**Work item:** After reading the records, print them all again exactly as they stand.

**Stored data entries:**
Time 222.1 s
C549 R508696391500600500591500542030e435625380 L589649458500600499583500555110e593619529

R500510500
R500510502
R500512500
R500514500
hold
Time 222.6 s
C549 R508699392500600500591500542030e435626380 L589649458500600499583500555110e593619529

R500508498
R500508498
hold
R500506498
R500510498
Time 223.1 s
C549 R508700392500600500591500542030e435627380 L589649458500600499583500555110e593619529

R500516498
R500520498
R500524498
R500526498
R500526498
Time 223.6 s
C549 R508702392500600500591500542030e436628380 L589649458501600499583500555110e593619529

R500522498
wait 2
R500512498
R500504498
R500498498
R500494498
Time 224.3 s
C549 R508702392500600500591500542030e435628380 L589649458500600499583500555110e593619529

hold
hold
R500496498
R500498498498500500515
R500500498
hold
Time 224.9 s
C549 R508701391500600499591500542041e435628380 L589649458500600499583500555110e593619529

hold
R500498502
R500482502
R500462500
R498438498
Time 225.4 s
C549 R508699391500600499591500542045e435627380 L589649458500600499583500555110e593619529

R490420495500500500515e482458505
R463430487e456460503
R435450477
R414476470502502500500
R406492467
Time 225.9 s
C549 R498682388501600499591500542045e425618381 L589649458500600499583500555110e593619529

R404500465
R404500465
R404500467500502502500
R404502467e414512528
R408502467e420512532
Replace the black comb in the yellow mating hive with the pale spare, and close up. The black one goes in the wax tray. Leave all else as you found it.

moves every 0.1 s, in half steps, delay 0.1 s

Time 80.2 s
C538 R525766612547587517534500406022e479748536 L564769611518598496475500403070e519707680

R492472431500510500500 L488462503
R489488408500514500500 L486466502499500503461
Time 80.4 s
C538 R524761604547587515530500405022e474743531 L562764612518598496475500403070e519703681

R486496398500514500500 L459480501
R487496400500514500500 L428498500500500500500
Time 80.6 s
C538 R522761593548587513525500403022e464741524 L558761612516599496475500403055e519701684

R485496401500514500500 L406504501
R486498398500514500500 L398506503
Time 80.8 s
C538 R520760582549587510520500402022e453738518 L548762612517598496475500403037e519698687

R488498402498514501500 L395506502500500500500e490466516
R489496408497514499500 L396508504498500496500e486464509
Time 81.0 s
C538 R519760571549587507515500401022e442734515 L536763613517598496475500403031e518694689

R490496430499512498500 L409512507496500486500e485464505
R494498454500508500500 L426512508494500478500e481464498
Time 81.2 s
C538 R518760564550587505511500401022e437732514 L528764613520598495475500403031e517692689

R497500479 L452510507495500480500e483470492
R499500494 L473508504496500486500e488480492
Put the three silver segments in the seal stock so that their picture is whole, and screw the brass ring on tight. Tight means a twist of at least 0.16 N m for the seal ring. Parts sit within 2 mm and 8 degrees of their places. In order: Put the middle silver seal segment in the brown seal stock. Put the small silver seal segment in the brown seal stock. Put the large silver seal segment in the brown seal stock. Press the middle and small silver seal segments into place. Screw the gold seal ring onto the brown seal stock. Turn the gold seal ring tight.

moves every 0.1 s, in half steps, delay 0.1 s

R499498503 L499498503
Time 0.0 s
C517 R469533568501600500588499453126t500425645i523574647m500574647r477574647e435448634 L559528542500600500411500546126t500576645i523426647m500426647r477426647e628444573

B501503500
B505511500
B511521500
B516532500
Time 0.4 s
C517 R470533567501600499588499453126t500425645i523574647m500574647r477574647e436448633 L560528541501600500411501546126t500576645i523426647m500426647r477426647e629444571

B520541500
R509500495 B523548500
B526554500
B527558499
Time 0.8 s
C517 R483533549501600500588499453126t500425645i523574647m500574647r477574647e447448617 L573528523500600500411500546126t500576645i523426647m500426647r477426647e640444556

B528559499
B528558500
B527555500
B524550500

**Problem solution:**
Time 222.1 s
C549 R508696391500600500591500542030e435625380 L589649458500600499583500555110e593619529

R500510500
R500510502
R500512500
R500514500
hold
Time 222.6 s
C549 R508699392500600500591500542030e435626380 L589649458500600499583500555110e593619529

R500508498
R500508498
hold
R500506498
R500510498
Time 223.1 s
C549 R508700392500600500591500542030e435627380 L589649458500600499583500555110e593619529

R500516498
R500520498
R500524498
R500526498
R500526498
Time 223.6 s
C549 R508702392500600500591500542030e436628380 L589649458501600499583500555110e593619529

R500522498
wait 2
R500512498
R500504498
R500498498
R500494498
Time 224.3 s
C549 R508702392500600500591500542030e435628380 L589649458500600499583500555110e593619529

hold
hold
R500496498
R500498498498500500515
R500500498
hold
Time 224.9 s
C549 R508701391500600499591500542041e435628380 L589649458500600499583500555110e593619529

hold
R500498502
R500482502
R500462500
R498438498
Time 225.4 s
C549 R508699391500600499591500542045e435627380 L589649458500600499583500555110e593619529

R490420495500500500515e482458505
R463430487e456460503
R435450477
R414476470502502500500
R406492467
Time 225.9 s
C549 R498682388501600499591500542045e425618381 L589649458500600499583500555110e593619529

R404500465
R404500465
R404500467500502502500
R404502467e414512528
R408502467e420512532
Replace the black comb in the yellow mating hive with the pale spare, and close up. The black one goes in the wax tray. Leave all else as you found it.

moves every 0.1 s, in half steps, delay 0.1 s

Time 80.2 s
C538 R525766612547587517534500406022e479748536 L564769611518598496475500403070e519707680

R492472431500510500500 L488462503
R489488408500514500500 L486466502499500503461
Time 80.4 s
C538 R524761604547587515530500405022e474743531 L562764612518598496475500403070e519703681

R486496398500514500500 L459480501
R487496400500514500500 L428498500500500500500
Time 80.6 s
C538 R522761593548587513525500403022e464741524 L558761612516599496475500403055e519701684

R485496401500514500500 L406504501
R486498398500514500500 L398506503
Time 80.8 s
C538 R520760582549587510520500402022e453738518 L548762612517598496475500403037e519698687

R488498402498514501500 L395506502500500500500e490466516
R489496408497514499500 L396508504498500496500e486464509
Time 81.0 s
C538 R519760571549587507515500401022e442734515 L536763613517598496475500403031e518694689

R490496430499512498500 L409512507496500486500e485464505
R494498454500508500500 L426512508494500478500e481464498
Time 81.2 s
C538 R518760564550587505511500401022e437732514 L528764613520598495475500403031e517692689

R497500479 L452510507495500480500e483470492
R499500494 L473508504496500486500e488480492
Put the three silver segments in the seal stock so that their picture is whole, and screw the brass ring on tight. Tight means a twist of at least 0.16 N m for the seal ring. Parts sit within 2 mm and 8 degrees of their places. In order: Put the middle silver seal segment in the brown seal stock. Put the small silver seal segment in the brown seal stock. Put the large silver seal segment in the brown seal stock. Press the middle and small silver seal segments into place. Screw the gold seal ring onto the brown seal stock. Turn the gold seal ring tight.

moves every 0.1 s, in half steps, delay 0.1 s

R499498503 L499498503
Time 0.0 s
C517 R469533568501600500588499453126t500425645i523574647m500574647r477574647e435448634 L559528542500600500411500546126t500576645i523426647m500426647r477426647e628444573

B501503500
B505511500
B511521500
B516532500
Time 0.4 s
C517 R470533567501600499588499453126t500425645i523574647m500574647r477574647e436448633 L560528541501600500411501546126t500576645i523426647m500426647r477426647e629444571

B520541500
R509500495 B523548500
B526554500
B527558499
Time 0.8 s
C517 R483533549501600500588499453126t500425645i523574647m500574647r477574647e447448617 L573528523500600500411500546126t500576645i523426647m500426647r477426647e640444556

B528559499
B528558500
B527555500
B524550500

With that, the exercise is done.